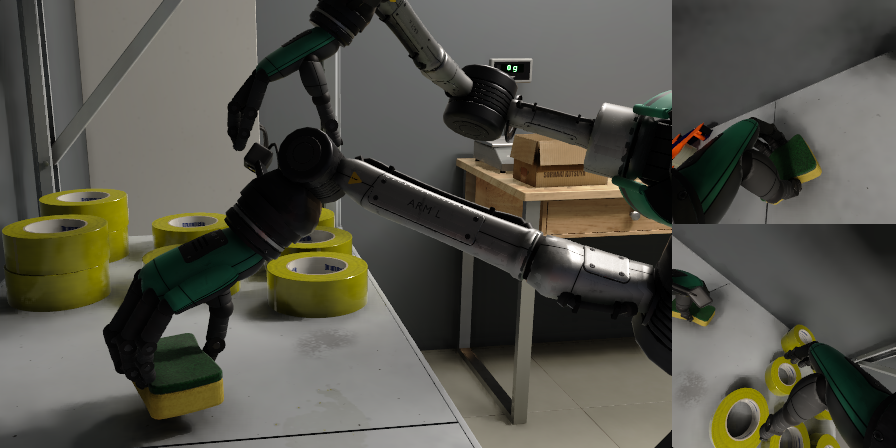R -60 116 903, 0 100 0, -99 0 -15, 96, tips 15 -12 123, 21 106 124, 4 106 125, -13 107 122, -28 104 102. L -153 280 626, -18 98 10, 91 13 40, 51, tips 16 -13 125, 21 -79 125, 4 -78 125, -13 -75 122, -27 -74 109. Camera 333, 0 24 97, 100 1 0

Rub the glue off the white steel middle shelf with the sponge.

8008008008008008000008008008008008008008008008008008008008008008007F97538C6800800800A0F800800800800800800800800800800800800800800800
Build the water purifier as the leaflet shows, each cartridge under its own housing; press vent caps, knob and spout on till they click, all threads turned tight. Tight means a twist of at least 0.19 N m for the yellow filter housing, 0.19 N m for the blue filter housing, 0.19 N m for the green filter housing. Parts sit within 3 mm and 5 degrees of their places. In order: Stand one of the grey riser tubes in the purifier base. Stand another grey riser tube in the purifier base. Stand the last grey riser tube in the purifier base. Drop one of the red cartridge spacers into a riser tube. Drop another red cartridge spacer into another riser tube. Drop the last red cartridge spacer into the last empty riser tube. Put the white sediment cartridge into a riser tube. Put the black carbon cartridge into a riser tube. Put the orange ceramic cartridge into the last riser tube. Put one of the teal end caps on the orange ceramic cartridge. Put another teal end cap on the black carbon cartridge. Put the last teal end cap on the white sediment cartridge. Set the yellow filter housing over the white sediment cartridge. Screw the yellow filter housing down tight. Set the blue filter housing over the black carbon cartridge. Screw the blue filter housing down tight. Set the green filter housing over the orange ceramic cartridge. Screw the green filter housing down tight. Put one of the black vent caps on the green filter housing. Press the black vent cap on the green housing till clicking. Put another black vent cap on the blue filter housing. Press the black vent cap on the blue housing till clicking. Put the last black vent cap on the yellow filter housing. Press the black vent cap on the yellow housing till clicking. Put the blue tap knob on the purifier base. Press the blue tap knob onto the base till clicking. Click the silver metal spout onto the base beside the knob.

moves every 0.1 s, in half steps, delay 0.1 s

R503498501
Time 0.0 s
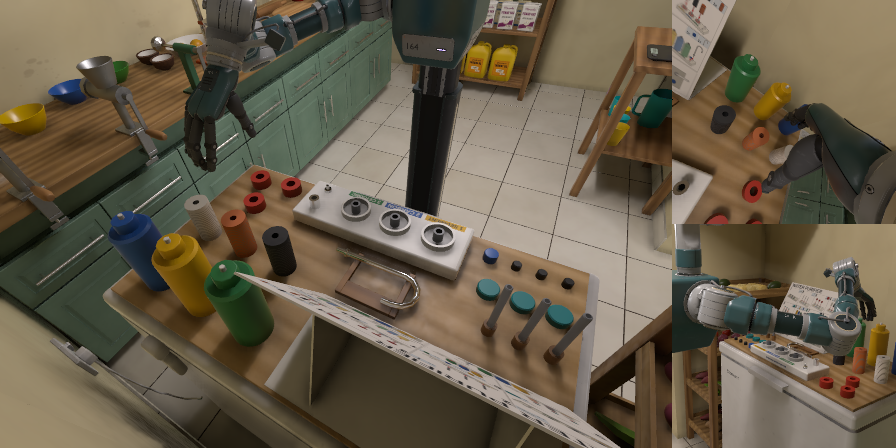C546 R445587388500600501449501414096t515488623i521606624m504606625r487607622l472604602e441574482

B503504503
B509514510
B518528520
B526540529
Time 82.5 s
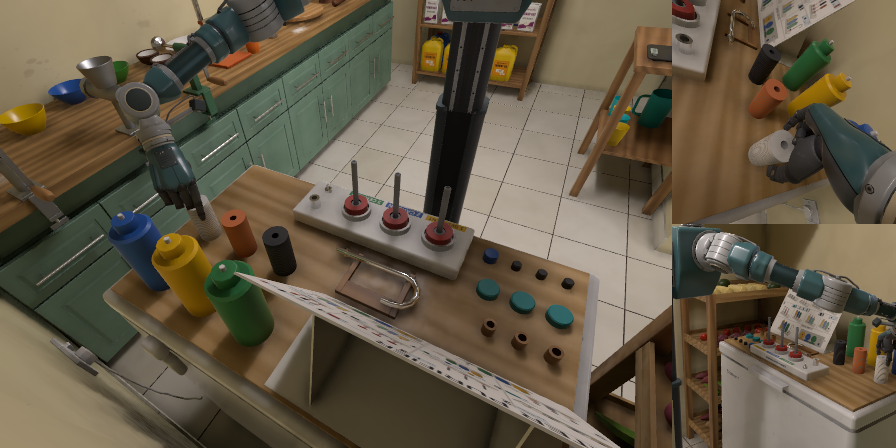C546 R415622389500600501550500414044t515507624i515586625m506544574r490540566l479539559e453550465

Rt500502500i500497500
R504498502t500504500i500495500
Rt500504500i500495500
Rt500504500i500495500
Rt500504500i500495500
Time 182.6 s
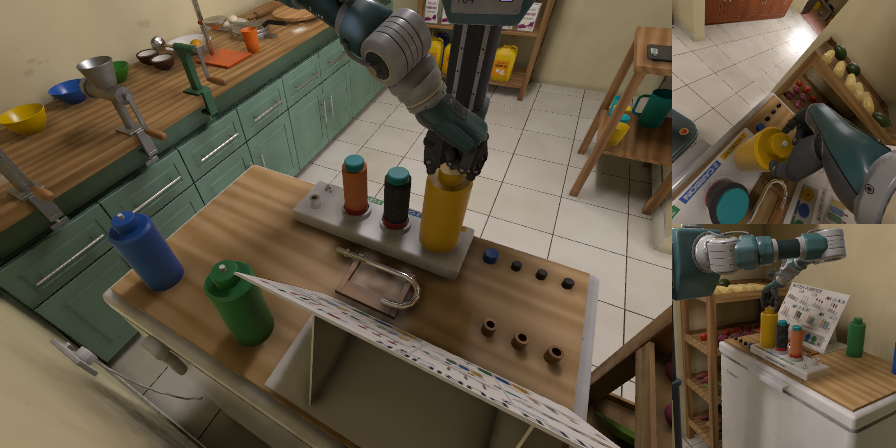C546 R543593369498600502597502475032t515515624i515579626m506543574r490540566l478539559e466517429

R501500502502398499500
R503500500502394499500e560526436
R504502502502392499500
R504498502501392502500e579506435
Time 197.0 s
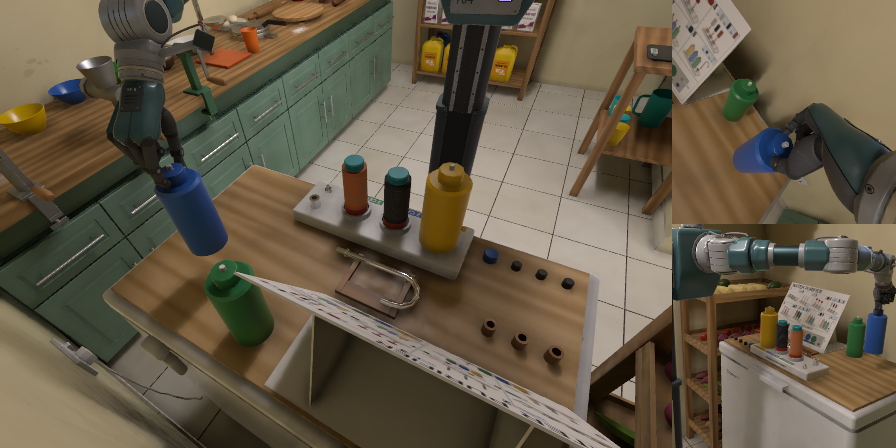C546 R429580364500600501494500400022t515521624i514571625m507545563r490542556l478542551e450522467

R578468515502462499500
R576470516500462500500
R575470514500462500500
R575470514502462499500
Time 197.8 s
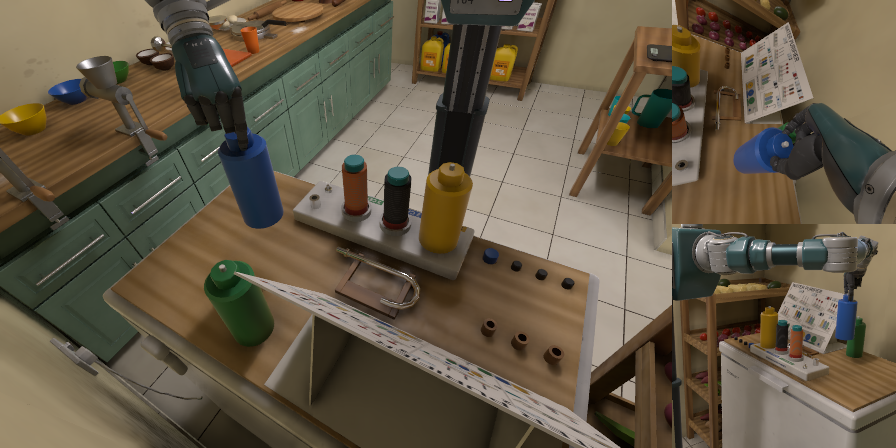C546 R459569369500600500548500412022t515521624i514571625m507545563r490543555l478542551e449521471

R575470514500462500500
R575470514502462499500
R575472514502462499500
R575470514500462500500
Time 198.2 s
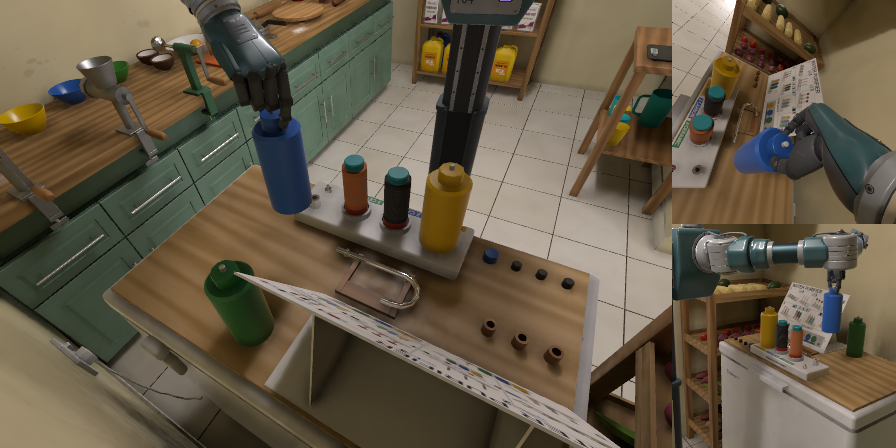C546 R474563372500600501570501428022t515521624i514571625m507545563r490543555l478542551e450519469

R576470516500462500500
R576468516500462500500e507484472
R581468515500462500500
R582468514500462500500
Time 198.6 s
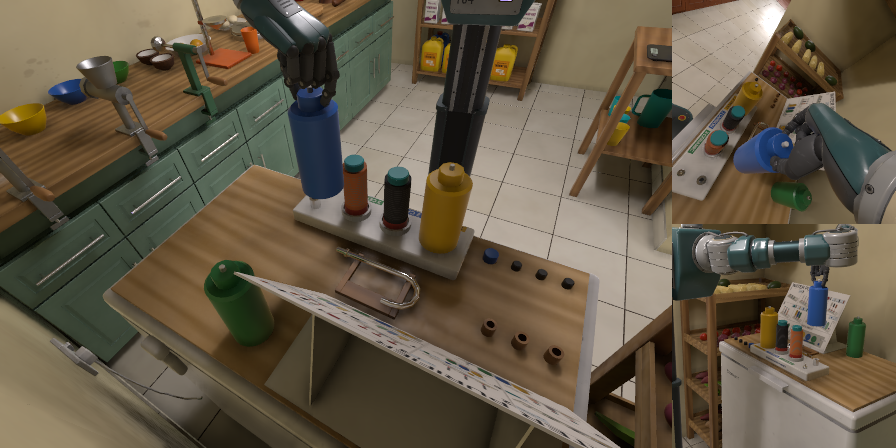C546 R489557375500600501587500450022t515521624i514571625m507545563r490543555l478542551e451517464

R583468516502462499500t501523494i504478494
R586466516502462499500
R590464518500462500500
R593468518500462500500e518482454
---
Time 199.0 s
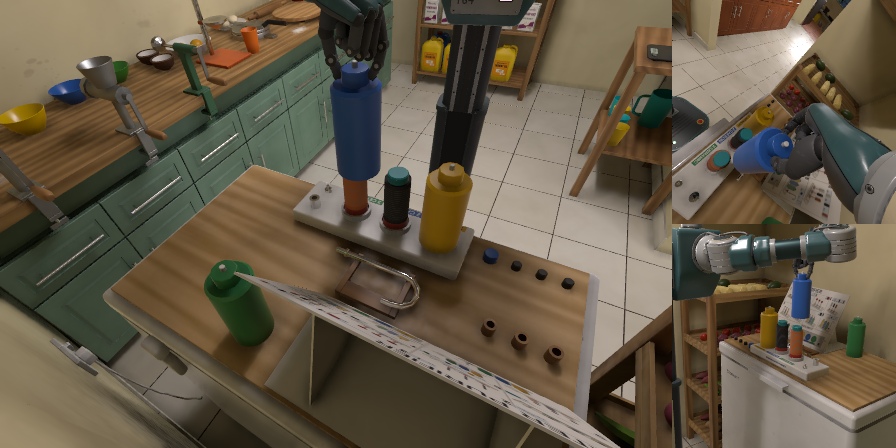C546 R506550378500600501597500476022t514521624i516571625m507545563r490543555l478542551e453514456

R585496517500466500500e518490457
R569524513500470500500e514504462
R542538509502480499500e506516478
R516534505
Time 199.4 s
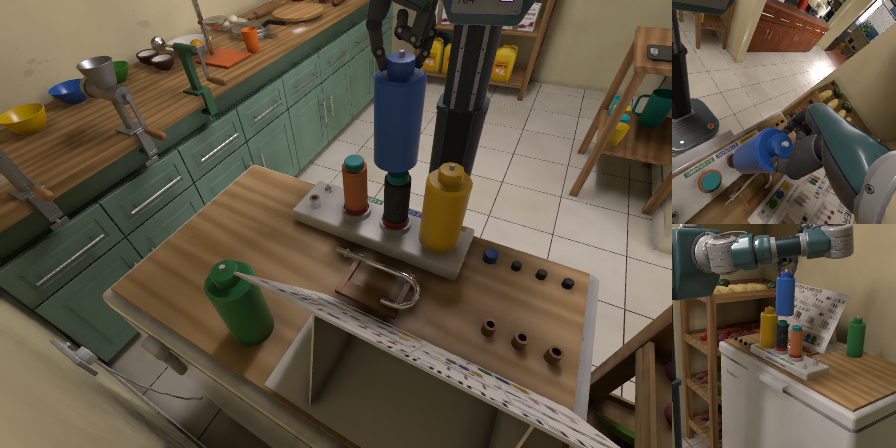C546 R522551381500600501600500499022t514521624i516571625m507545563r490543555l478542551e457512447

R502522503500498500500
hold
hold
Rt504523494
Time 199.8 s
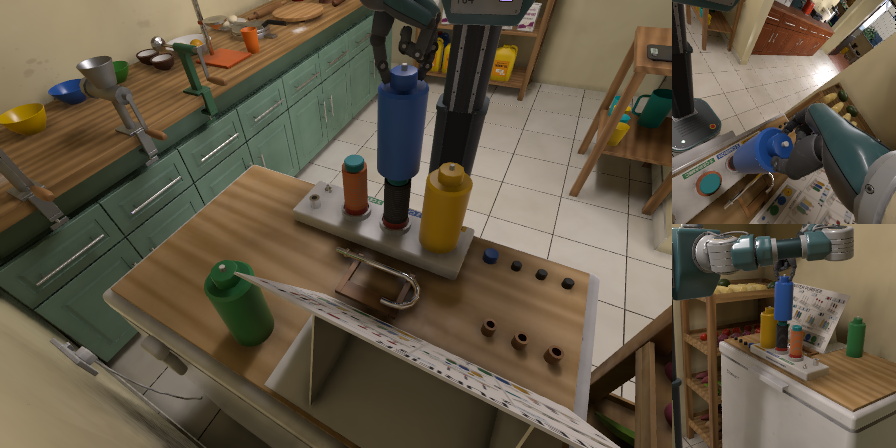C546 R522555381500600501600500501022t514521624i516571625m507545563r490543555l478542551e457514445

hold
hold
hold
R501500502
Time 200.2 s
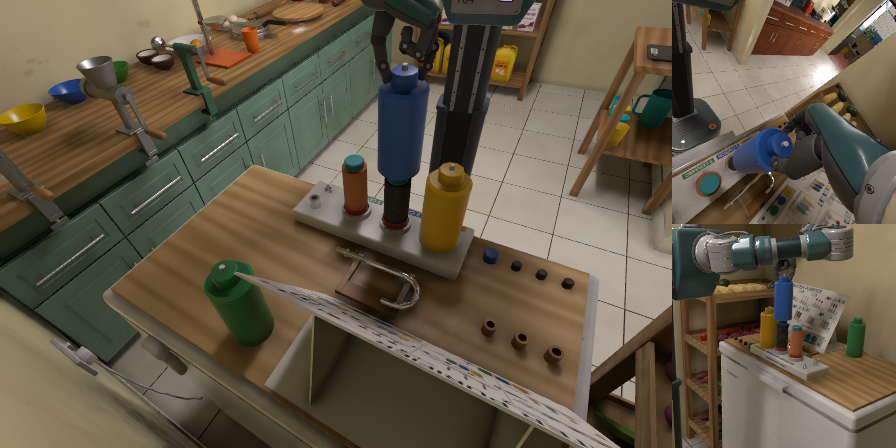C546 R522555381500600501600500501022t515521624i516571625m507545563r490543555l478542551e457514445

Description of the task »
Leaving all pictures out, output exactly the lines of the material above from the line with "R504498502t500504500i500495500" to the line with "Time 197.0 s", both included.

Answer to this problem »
R504498502t500504500i500495500
Rt500504500i500495500
Rt500504500i500495500
Rt500504500i500495500
Time 182.6 s
C546 R543593369498600502597502475032t515515624i515579626m506543574r490540566l478539559e466517429

R501500502502398499500
R503500500502394499500e560526436
R504502502502392499500
R504498502501392502500e579506435
Time 197.0 s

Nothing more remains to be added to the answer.